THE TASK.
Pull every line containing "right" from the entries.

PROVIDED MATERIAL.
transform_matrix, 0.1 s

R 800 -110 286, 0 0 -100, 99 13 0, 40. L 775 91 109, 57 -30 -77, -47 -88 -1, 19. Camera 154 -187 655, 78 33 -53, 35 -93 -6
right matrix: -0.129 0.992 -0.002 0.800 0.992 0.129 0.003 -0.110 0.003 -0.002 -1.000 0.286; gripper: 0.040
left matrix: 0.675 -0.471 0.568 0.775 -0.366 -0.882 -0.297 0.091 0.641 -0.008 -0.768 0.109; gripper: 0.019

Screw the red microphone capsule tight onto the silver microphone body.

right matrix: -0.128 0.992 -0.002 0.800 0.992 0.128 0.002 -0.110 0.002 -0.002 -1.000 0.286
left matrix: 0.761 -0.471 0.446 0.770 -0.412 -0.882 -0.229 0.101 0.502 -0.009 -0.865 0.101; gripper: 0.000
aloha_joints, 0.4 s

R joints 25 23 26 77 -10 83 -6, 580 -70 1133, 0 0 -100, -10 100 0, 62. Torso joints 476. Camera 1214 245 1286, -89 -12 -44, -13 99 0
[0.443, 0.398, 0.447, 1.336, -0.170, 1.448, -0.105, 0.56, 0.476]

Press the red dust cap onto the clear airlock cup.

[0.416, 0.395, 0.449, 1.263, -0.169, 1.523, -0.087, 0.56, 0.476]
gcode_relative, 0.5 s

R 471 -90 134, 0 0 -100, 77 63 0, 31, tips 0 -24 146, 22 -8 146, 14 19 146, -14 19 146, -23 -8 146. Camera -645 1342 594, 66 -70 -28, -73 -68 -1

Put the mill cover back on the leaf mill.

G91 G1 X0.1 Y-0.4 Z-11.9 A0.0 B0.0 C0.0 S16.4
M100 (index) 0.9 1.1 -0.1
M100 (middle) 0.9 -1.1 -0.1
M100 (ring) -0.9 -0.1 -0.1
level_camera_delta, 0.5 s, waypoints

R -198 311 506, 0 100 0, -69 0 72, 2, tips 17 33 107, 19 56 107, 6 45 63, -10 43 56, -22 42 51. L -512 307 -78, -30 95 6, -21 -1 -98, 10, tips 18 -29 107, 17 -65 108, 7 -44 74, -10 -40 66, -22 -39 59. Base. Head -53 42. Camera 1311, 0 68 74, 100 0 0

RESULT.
right matrix: -0.129 0.992 -0.002 0.800 0.992 0.129 0.003 -0.110 0.003 -0.002 -1.000 0.286; gripper: 0.040
right matrix: -0.128 0.992 -0.002 0.800 0.992 0.128 0.002 -0.110 0.002 -0.002 -1.000 0.286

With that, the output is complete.